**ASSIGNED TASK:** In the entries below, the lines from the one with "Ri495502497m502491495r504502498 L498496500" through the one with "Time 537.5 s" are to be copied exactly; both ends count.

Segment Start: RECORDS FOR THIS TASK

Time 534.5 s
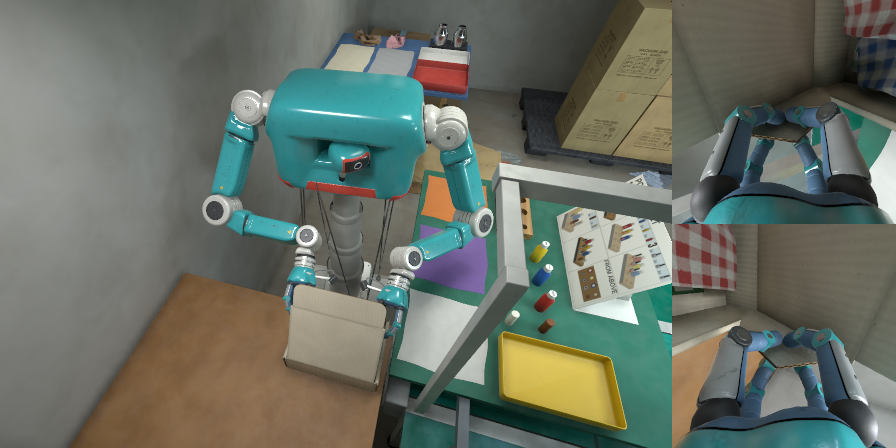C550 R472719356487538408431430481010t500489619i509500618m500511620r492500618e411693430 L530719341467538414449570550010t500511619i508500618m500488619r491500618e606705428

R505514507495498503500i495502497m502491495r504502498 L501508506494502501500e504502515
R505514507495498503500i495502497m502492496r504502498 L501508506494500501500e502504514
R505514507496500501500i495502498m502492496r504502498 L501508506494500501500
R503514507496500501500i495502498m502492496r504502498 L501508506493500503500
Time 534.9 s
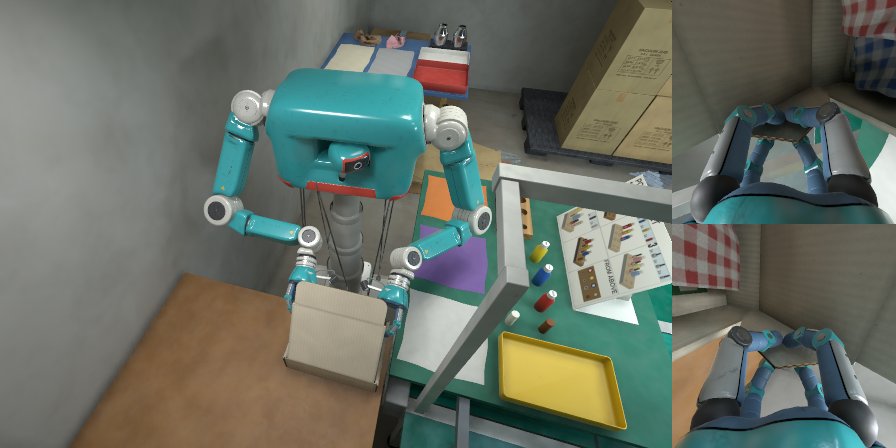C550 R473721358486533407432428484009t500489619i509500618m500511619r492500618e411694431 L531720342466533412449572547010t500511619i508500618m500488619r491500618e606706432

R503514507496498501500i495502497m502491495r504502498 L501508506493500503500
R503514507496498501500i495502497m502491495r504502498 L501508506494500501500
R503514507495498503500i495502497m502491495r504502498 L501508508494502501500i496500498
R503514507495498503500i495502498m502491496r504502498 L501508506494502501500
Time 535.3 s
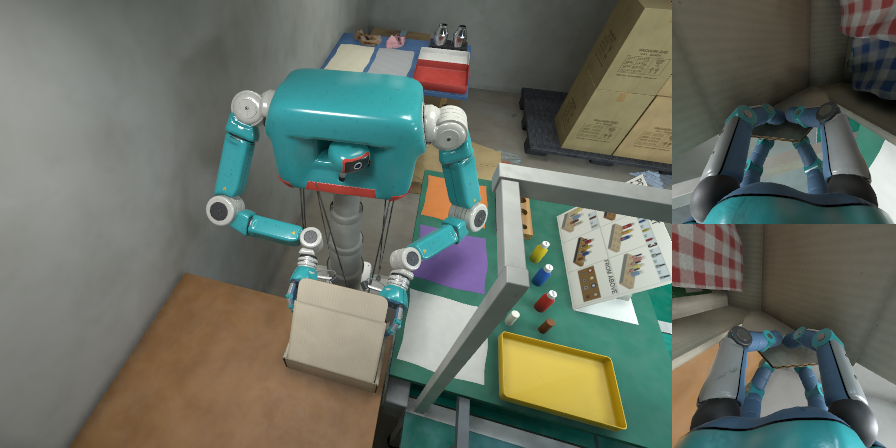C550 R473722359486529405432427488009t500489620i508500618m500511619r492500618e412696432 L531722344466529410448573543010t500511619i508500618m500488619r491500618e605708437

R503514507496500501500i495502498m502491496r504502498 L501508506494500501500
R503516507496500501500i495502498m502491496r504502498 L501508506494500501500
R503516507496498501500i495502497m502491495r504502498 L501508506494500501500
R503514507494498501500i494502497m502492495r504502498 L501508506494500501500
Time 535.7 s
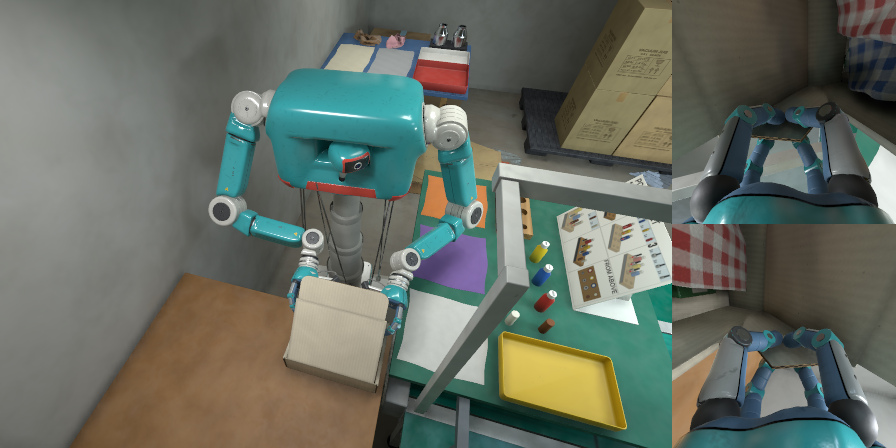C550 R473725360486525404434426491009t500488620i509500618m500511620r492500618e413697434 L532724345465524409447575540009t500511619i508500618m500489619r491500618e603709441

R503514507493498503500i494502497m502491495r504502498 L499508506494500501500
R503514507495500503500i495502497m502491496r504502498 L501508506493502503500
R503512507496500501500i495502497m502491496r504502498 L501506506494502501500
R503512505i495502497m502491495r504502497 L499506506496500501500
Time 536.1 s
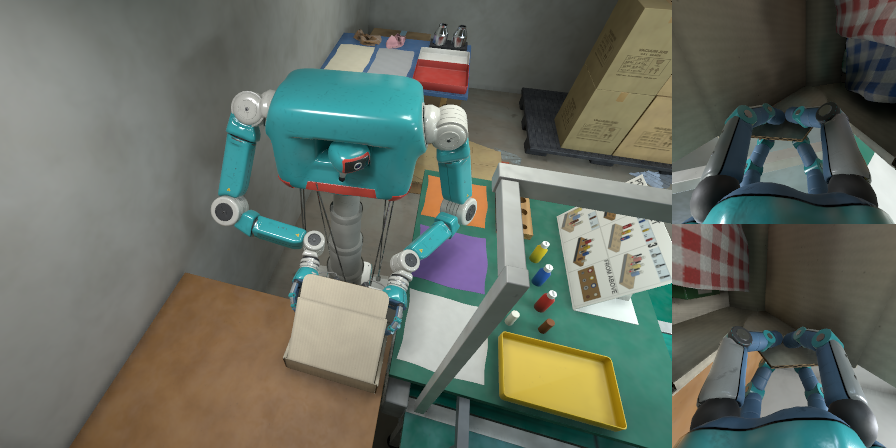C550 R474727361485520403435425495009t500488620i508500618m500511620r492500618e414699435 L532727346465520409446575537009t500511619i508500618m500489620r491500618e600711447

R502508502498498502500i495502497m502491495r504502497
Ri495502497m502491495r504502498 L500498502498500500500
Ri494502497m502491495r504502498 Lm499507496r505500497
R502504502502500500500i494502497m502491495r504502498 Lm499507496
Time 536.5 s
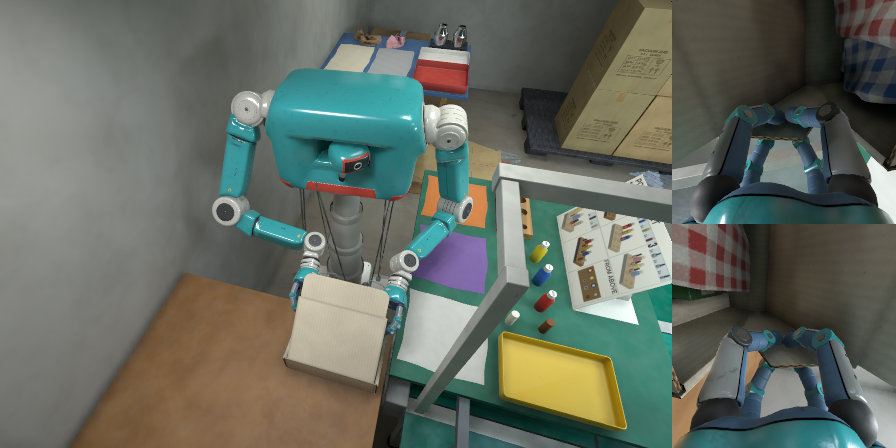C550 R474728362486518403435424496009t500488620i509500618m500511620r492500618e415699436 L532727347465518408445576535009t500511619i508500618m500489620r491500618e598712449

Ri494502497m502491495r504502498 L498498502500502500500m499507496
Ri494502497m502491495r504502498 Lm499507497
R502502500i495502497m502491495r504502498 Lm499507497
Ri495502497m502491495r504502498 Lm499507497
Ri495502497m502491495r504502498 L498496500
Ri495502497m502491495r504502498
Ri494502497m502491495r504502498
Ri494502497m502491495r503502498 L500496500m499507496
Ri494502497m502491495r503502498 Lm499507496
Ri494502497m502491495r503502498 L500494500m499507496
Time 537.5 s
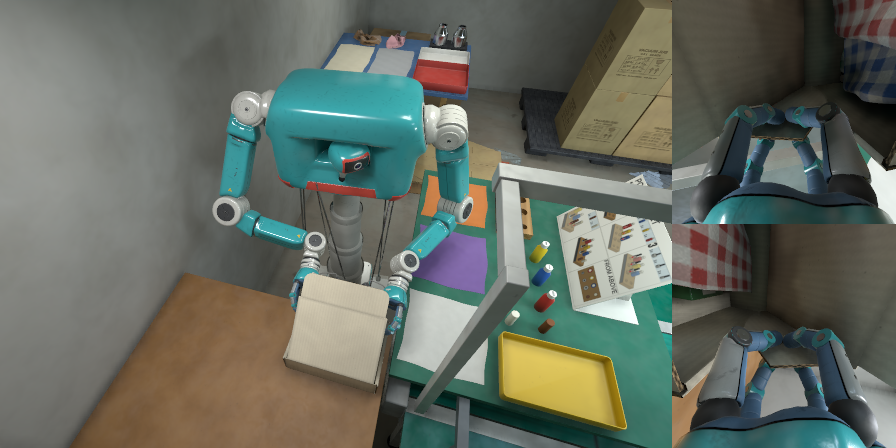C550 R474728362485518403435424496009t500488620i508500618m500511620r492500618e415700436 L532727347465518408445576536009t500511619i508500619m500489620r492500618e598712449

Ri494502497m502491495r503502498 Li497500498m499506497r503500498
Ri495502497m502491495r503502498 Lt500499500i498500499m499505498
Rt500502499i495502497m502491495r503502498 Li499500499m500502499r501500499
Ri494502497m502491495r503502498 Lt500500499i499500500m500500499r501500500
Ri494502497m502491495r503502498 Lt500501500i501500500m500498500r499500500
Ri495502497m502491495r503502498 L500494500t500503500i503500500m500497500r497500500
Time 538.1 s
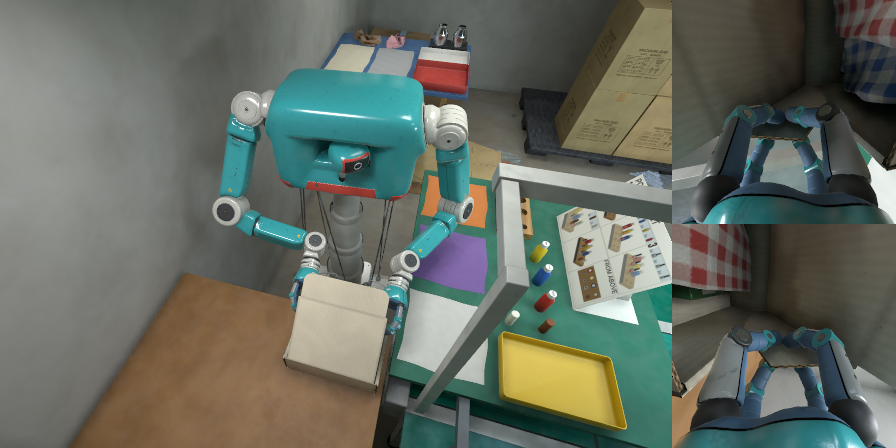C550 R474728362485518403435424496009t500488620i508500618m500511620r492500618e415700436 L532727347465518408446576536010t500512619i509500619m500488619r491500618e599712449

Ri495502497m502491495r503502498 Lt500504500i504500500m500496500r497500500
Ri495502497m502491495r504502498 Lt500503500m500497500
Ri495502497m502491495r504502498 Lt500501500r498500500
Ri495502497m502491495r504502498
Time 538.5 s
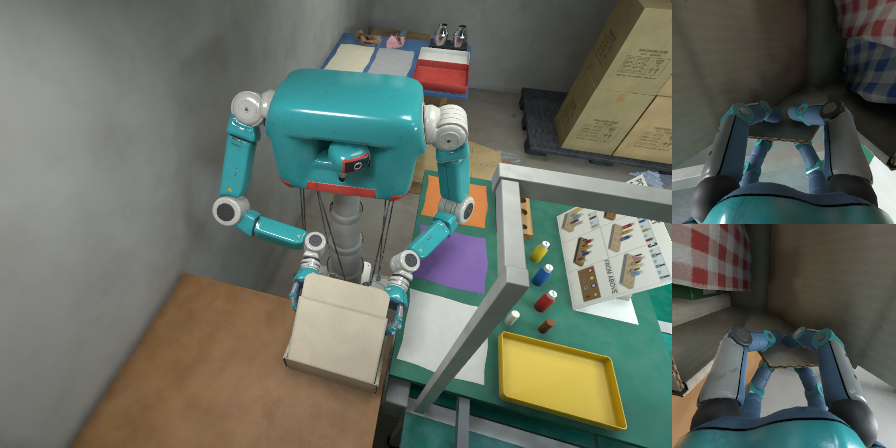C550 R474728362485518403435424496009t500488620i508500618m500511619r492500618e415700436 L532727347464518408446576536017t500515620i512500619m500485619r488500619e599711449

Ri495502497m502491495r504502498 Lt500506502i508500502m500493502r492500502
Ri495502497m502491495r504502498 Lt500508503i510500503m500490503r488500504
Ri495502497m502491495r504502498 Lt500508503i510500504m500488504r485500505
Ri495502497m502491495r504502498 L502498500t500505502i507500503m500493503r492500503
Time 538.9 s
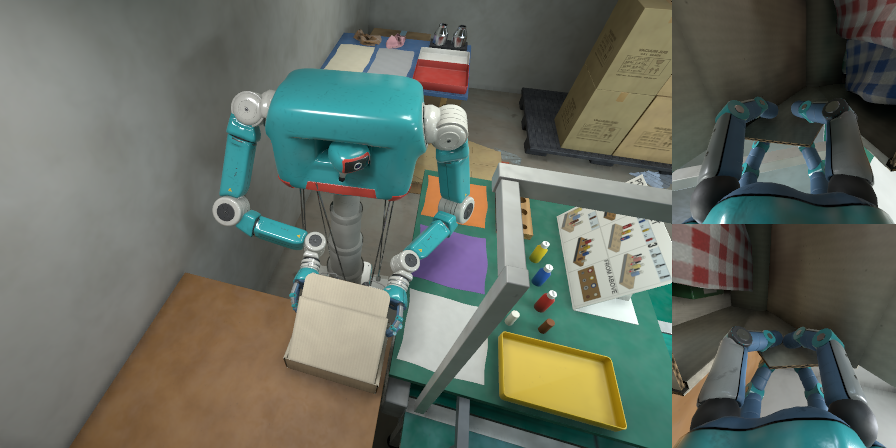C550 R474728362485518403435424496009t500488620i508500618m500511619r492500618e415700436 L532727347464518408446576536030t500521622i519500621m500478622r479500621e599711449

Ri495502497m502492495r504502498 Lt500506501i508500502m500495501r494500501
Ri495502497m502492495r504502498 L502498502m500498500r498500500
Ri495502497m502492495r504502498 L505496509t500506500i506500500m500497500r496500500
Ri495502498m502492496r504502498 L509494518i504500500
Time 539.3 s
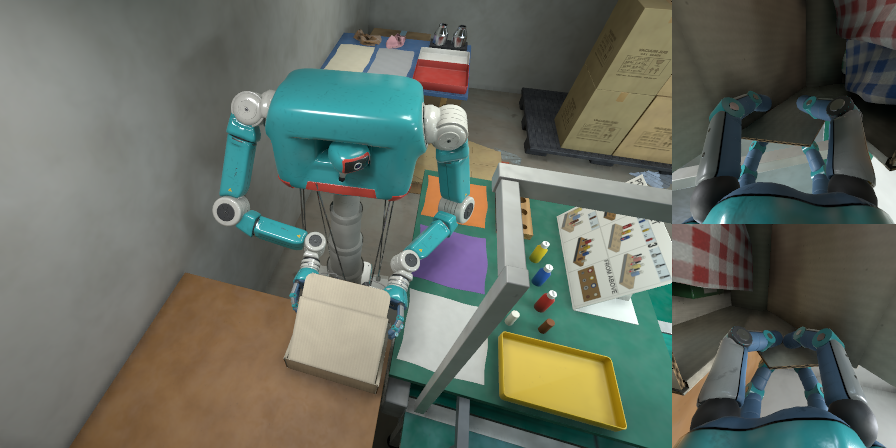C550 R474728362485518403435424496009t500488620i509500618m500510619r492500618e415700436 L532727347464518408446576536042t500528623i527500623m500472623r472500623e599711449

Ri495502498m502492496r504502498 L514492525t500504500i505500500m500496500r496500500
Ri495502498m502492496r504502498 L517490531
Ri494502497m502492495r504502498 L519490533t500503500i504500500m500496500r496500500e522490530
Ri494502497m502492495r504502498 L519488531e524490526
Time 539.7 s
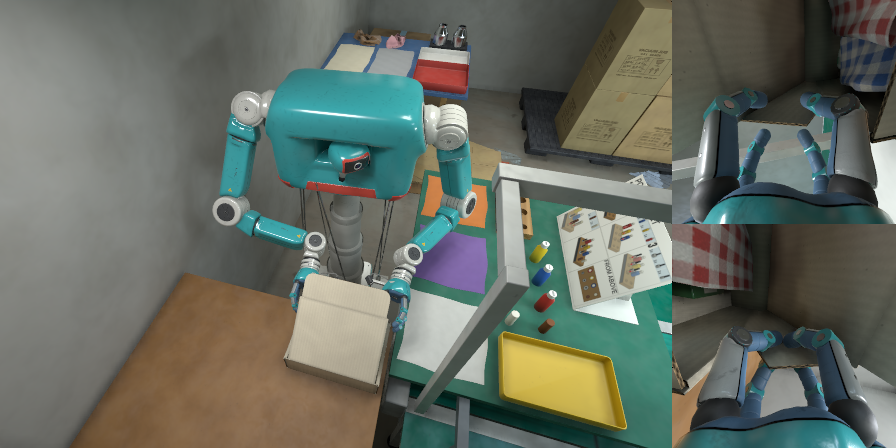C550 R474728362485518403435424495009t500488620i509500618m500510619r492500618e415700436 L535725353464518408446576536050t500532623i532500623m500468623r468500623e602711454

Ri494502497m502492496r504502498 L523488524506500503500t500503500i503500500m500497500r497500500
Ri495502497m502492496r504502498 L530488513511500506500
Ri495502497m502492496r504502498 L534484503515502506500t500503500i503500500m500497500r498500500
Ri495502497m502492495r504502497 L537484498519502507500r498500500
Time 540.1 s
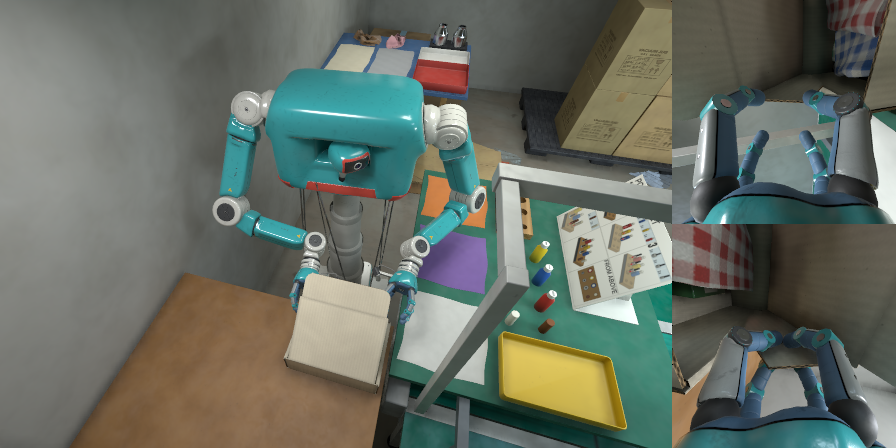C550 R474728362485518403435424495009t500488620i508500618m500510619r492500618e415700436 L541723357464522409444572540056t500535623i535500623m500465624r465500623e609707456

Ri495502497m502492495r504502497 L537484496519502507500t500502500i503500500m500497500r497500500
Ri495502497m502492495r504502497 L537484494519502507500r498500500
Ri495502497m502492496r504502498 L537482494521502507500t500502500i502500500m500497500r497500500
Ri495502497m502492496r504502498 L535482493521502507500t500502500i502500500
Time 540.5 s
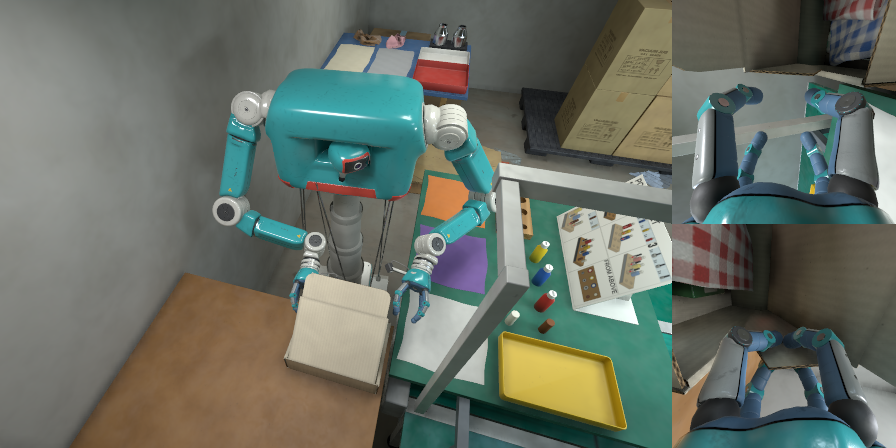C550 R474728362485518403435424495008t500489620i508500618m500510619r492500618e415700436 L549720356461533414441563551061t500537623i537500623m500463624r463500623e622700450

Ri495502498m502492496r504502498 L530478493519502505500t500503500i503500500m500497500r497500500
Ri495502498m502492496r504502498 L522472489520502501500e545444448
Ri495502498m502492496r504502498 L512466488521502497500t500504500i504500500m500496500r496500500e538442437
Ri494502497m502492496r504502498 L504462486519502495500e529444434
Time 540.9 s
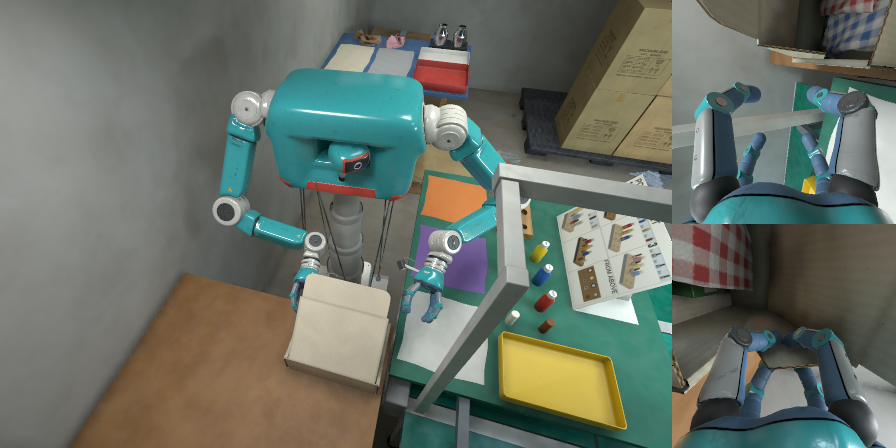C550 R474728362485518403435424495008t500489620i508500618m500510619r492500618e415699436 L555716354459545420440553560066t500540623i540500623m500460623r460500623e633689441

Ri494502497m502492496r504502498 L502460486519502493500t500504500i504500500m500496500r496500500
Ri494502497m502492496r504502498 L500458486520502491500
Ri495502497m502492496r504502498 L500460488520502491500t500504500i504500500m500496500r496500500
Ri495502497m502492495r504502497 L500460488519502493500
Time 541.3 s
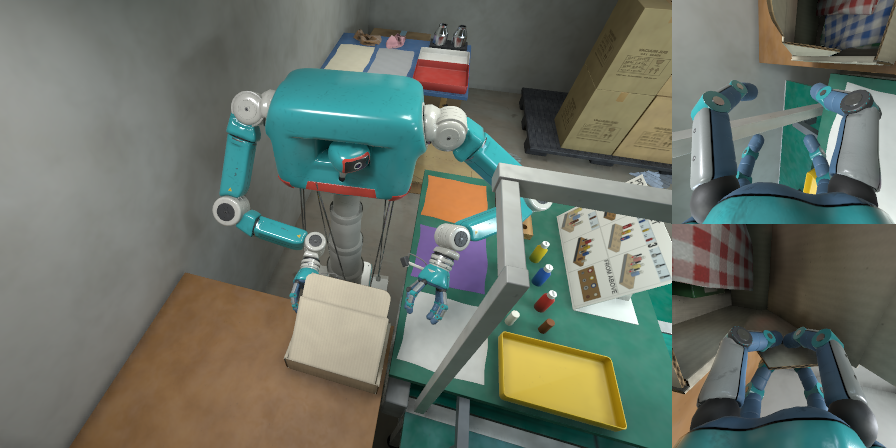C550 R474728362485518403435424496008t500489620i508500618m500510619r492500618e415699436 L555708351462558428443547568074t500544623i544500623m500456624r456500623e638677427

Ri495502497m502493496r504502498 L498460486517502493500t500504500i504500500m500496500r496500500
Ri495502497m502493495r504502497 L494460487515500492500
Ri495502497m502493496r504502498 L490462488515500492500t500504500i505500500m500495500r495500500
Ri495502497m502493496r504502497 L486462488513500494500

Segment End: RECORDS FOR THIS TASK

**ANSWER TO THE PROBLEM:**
Ri495502497m502491495r504502498 L498496500
Ri495502497m502491495r504502498
Ri494502497m502491495r504502498
Ri494502497m502491495r503502498 L500496500m499507496
Ri494502497m502491495r503502498 Lm499507496
Ri494502497m502491495r503502498 L500494500m499507496
Time 537.5 s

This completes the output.